MTI Journey: Is Simple Better?
Gear Review: MTI Journey PFD
This review is the first in a series of articles testing and reviewing a selection of MTI PFDs suitable for stand up paddling.
I was prepared to not like the MTI Journey PFD. The thing looked like one of those clumsy life vests your instructors make you put on during a school trip. You know, those ugly, bright-orange things? Horrible to wear and even more horrible to move around in. Any kid with an ounce of pride fought putting one of those things on.
The Journey has other things wrong with it. No pockets. Who makes a PFD without pockets? In this age of portable electronics, how could anyone make a PFD without pockets? Where the hell was I supposed to put my phone, my camera, or my Hammer gels, or Clif Bar? And then there’s the distribution of the floaty material. Most PFDs have it concentrated in the front so if you’re tossed into the water you tend to float face up. This one is evenly distributed, so you bob up and down like a cork. It felt like a kevlar vest, but without the kevlar. Not only that, the darn thing doesn’t have all those cool adjustment straps, just two cinching straps on each side. No loops for carabiners either. Plus it’s… well, it’s that ugly orange.
Simple design but easy to wear.
I tried it on anyway. It was a freakishly warm day in February (60ºF!), and I was going on a paddle with a friend. My personal safety rule is that if the water is hypothermia-level cold I wear a full PFD. I don’t screw around with safety like that. Cold water can shock your body terribly, and today the water was about 35ºF — dangerously cold. So I put the MTI Journey on and my gear went in a waist pack.
Like all SUPers, I don’t like wearing a PFD. They rub against your arms. They get in the way of your paddle strokes. Except this one didn’t really. I actually forgot about the PFD. Even when I started paying attention to it, it wasn’t bothering me. I never had a PFD that felt so organic. Most PFD’s feel a bit like bits of plate mail, but this was more like a thick sweatshirt. I’m sure it helped that I was wearing a wetsuit, but this felt very different than other PFDs.
I let myself float in it once. The water was too cold for any real testing. It kept me up, so I declare that a success. (Maybe I’ll try that again in a few months.)
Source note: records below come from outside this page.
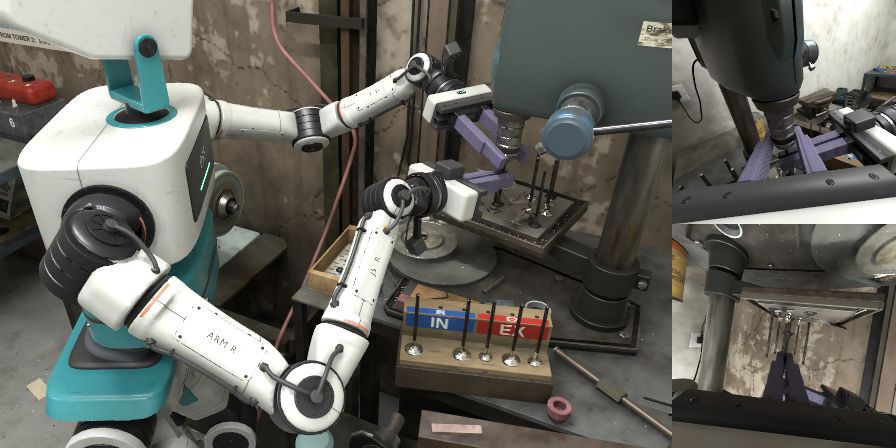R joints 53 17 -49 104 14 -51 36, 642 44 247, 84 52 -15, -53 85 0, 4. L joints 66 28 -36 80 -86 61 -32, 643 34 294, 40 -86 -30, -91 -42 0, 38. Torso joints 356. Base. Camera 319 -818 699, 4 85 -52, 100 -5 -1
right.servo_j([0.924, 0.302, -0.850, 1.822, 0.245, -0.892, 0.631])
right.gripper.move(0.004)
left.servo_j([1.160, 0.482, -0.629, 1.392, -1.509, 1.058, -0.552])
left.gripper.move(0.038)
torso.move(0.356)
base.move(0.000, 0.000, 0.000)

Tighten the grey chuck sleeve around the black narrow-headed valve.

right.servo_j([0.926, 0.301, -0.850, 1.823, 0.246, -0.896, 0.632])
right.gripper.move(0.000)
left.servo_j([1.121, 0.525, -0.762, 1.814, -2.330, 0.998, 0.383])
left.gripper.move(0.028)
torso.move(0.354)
The MTI Journey is a low-budget PFD. It’s supposed to not have any frills or neat stuff. It’s a PFD to keep around when you need one, but maybe that’s it. I probably wouldn’t take this on an expedition (I need pockets!), but I’d be happy to loan it to a friend. This is also a great PFD for a quick run. And while that ugly orange is a fashion nightmare, it’s very visible from a distance. I wish my other PFDs were ugly, bright colors too. The better to see you.
So I did like the Journey. I didn’t expect to get fond of this orange thing, but I did. Maybe the Spartan design is meaningful in itself. Often a thing is better without a lot of bells and whistles. I have great admiration for simple, elegant designs like the VW Beetle or the Louisville Slugger or Teva sandals. These are things that work so well, and shouldn’t be mucked with. I might have to put the Journey on that list too.
MSRP – MTI Journey: $54.95
No doo-dads or special features, just flotation.